A derivative of Aramaic

Palmyrene is a dialect of Aramaic, the language of the Aramean nomads who spread throughout the Near East in the early 1st millennium. Aramaic became the official language of the region under the Persian Empire (6th-4th centuries), and then evolved into a series of distinct dialects. The best known are Nabataean, Syriac and Palmyrene. Palmyrene is written from right to left in a 22-letter alphabet.

Deciphering by Jean-Jacques Barthélemy

When Palmyra was rediscovered in the 17thcentury, the first travellers returned with fanciful copies of the inscriptions, arousing the curiosity of scholars. The first reliable copies were made in 1753, and a year later Jean-Jacques Barthélemy (1716-1795), a specialist in Oriental languages and numismatics, managed to decipher the writing.

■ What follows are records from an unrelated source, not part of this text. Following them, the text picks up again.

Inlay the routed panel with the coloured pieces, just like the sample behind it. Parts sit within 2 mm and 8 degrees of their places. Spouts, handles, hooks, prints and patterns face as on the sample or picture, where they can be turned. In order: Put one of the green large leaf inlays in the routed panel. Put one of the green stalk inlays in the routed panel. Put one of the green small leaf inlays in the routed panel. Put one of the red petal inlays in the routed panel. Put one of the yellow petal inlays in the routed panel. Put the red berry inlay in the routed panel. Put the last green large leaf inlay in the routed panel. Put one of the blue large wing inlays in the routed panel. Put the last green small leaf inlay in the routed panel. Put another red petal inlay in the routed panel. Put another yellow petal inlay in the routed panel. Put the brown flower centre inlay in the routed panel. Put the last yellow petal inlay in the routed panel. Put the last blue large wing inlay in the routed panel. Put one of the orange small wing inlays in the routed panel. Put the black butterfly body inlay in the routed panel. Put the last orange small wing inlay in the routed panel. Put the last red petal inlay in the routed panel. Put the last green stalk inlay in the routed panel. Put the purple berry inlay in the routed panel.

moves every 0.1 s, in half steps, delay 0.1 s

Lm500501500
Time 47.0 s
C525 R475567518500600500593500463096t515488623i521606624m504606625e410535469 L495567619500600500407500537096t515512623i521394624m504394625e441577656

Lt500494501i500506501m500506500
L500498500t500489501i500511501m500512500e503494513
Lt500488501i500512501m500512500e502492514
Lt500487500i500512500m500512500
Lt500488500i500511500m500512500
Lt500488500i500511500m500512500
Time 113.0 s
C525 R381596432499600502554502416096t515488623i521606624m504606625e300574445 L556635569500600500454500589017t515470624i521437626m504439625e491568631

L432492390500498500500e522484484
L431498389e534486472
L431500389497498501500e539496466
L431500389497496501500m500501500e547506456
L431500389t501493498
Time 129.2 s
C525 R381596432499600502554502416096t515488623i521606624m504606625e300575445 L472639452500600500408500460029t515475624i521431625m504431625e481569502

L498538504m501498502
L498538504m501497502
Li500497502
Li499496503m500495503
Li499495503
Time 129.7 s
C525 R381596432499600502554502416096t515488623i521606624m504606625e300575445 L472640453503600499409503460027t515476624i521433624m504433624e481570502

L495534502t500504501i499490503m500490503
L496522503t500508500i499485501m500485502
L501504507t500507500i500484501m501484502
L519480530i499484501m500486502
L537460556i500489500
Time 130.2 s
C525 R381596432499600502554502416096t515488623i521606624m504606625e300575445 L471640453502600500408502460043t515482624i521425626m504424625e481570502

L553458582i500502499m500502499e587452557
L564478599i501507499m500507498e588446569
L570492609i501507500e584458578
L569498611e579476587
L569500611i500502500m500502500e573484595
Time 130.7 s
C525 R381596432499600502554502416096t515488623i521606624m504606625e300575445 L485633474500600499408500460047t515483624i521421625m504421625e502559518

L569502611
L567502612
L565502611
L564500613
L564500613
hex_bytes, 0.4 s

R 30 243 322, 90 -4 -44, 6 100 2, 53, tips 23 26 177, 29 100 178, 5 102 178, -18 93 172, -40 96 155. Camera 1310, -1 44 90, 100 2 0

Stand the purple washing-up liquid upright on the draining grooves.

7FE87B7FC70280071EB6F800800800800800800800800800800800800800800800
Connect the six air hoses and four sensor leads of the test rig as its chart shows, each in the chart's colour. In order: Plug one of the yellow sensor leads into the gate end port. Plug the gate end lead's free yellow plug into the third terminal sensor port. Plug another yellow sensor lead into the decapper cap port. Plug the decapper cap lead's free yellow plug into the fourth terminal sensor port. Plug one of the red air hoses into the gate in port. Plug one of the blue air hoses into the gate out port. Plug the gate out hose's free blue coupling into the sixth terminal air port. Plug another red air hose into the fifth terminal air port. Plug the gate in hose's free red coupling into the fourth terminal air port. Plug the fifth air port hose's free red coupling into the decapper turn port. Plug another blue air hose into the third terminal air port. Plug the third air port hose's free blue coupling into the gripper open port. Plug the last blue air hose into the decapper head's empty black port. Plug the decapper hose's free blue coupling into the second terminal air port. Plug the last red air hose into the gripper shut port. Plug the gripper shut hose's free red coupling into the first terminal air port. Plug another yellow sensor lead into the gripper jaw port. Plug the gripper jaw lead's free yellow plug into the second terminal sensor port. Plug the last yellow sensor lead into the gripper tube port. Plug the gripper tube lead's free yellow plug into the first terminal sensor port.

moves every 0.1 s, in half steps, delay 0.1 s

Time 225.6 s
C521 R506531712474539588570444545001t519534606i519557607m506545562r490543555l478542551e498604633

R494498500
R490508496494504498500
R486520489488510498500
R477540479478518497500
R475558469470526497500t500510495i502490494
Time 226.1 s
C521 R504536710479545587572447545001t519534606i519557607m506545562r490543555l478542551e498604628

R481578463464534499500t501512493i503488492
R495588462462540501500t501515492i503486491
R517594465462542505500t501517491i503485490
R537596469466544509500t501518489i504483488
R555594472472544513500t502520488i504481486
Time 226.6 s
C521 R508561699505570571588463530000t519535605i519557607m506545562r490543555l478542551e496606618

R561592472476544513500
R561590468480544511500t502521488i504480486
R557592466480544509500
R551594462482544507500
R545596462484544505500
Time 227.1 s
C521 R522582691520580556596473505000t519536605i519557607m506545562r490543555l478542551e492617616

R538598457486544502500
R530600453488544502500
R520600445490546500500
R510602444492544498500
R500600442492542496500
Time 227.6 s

He did so using a bilingual inscription in Palmyrene and Greek. He started by identifying a proper name (Septimion Ouoroden) at the beginning of the Greek text, and correctly assumed the same name was written at the beginning of the Palmyrene text. He also assumed that Palmyrene must be a dialect of Aramaic, and especially Syriac. As such, all 22 letters represented consonants, as in Aramaic. Jean-François Champollion used the principles developed by Barthélemy to decipher the hieroglyphs of the Rosetta stone.